パイロット:主任テスト・パイロット、ジェペット・ブランデンバーグGeppetto Brandenburg)

主要試験項目:

・飛行中に予想される最大のピッチ/pitch(迎え角)とヨー/yaw(偏揺れ角)での飛行試験

・速度215 ktsでのランデイングギアの出し入れ操作

・安定性増強システム(stability augmentation system)の継続的試験

この試験飛行でコクピットの温度・気圧を正常に維持する環境コントロール・システム (ECS=environmental control system)のチェックを行った。

  • 2024年9月21日:XB-1第4回飛行

最高高度:16,150 feet

速度:マッハ0.617 (313 kts)

飛行時間:48分

パイロット:主任テスト・パイロット、ジェペット・ブランデンバーグGeppetto Brandenburg)

主要試験項目:

・最高速度マッハ0.617で飛行

・飛行中に初めてフラッター励振システム(FES=flutter excitation system)を作動させフラッター特性を検証

・速度225 ktsおよび300 ktsでの操縦性のチェック

・超音速飛行準備のため2.78 Gの荷重を加えた飛行実施

・ランデイングギアの出し入れを最大安全速度225 ktsで実施

超音速旅客機「オーバーチェア (Overture)」

「オーバーチェア」は乗客64-80名を乗せ、現在のジェット旅客機のほぼ倍のスピード「マッハ1.7」で飛行する。速度・安全性を最適化し、100 %持続可能な航空燃料[ SAF= sustainable aviation fuel]を使う。2029年就航予定を目標にしている。
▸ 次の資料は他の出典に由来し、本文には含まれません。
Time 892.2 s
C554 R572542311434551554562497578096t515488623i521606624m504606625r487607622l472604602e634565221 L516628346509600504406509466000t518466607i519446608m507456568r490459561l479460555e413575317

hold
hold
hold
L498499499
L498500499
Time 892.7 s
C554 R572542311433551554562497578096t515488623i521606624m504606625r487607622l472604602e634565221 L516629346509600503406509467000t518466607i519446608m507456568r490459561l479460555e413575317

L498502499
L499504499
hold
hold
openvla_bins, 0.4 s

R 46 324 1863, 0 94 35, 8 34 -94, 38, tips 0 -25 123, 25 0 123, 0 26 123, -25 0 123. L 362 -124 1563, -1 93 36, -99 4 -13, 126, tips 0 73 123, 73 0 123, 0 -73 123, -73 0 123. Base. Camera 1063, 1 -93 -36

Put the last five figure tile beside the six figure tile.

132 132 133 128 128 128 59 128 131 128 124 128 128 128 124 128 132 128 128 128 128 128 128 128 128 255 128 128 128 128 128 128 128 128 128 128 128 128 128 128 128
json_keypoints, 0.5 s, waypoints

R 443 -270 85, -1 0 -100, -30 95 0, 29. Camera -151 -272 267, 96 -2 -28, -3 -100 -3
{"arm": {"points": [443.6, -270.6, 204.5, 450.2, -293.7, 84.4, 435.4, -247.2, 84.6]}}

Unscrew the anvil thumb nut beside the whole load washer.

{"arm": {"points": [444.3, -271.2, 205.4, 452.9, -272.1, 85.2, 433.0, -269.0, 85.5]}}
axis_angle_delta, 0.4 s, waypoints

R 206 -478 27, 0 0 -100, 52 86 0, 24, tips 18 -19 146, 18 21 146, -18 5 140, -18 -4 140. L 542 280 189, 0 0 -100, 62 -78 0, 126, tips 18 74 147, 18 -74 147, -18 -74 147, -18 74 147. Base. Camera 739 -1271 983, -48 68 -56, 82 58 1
「オーバーチェア」はエンジン4基、アフタバーナー無しで超音速飛行をする。

巡航速度は洋上では超音速のマッハ1.7、陸上では亜音速のマッハ0.84、すなわち洋上では現用ジェット旅客機の2倍、陸上では20 %増しの速度で巡航する。巡航高度は6万フィート(2万メートル)、航続距離は4,250 n.m. (7,870 km)。外形は、長さ61 m、翼幅32 m、高さ11 m。室内寸法は、長さ24 m、高さ2 m。操縦装置は4系統の冗長性を備えるデジタル・フライ・バイ・ワイヤ方式。地上騒音レベルは、ICAO Chapter 14、およびFAA Stage 5の制限を満足する予定。
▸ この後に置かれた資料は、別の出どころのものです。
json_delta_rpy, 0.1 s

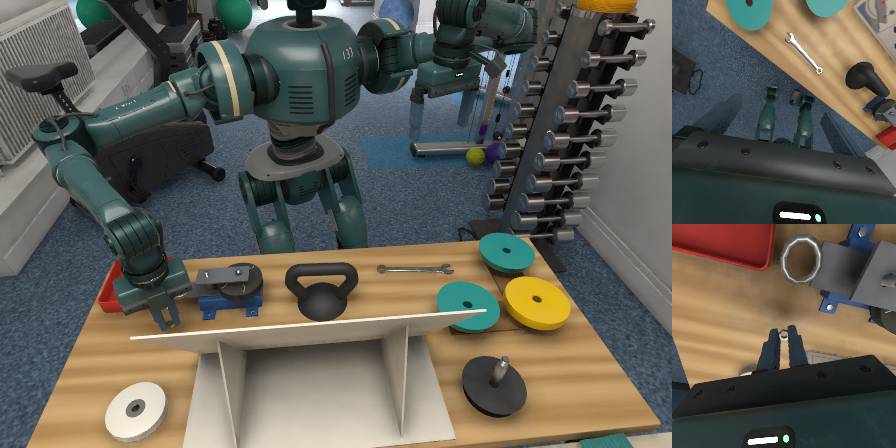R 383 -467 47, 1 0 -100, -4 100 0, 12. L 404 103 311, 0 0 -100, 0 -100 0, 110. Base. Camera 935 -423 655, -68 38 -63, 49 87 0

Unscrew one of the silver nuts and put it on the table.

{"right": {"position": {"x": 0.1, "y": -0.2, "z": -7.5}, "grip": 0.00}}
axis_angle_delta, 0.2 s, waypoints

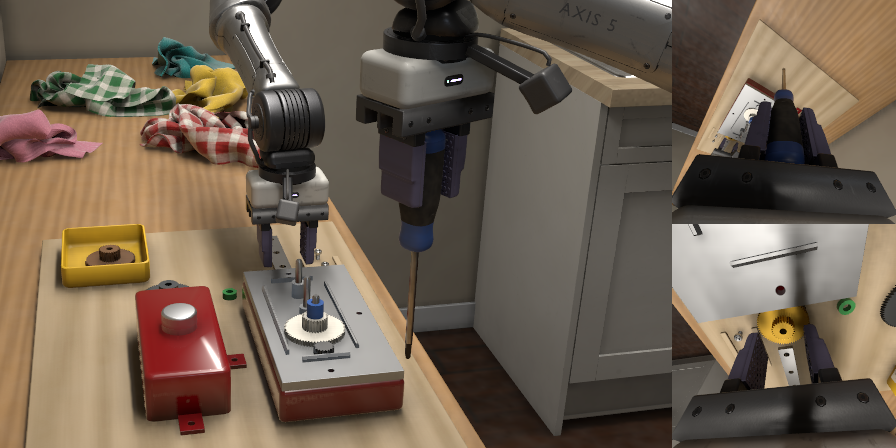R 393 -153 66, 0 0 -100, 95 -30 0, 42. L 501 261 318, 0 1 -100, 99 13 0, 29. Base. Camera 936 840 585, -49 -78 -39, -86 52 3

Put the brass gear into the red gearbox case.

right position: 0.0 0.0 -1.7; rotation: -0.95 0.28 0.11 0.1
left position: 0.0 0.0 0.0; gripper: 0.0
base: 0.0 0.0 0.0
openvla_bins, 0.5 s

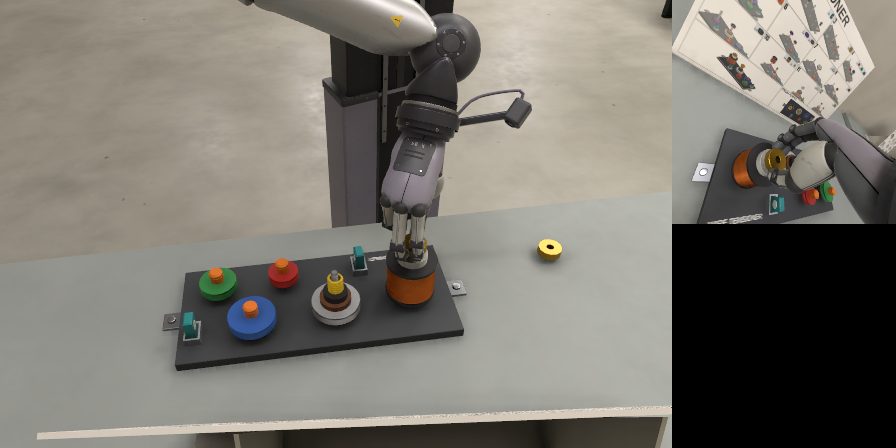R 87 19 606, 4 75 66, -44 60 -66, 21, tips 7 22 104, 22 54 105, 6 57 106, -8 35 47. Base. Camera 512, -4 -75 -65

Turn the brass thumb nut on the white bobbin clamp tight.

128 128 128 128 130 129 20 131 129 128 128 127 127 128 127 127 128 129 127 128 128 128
世界の有力航空会社3社から合計130機の確定およびオプション発注を受けている。

・アメリカン・エアライン( American Airline)

2022年8月16日、確定発注20機とオプション40機の協定を締結。

・ユナイテッド・エアライン( United Airline)

2021年6月3日、確定発注15機とオプシオン35機の協定を締結。

・日本航空( Japan Airlines)

2017年12月5日、超音速旅客機開発のため1千万ドル資金を拠出、オプション20機の優先購入権協定を締結。

図10:(Boom)“オーバーチェア”は、乗客64~80名を乗せ2万メートルの高空を洋上であればマッハ1.7の超音速で飛行する。

図12:(Boom) “オーバーチェア”フライト・デッキのシミュレーター・モックアップ。写真は英国航空のコンコードの元チーフ・パイロット「マイク・バニスター(Mike Bannister)」氏、シミュレーターで大西洋横断ロンドン・ヒースローに着陸するまで飛行した。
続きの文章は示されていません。